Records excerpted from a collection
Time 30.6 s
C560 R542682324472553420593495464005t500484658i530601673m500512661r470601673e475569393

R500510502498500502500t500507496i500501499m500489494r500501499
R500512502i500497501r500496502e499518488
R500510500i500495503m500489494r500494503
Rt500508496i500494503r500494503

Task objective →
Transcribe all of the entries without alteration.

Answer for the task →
Time 30.6 s
C560 R542682324472553420593495464005t500484658i530601673m500512661r470601673e475569393

R500510502498500502500t500507496i500501499m500489494r500501499
R500512502i500497501r500496502e499518488
R500510500i500495503m500489494r500494503
Rt500508496i500494503r500494503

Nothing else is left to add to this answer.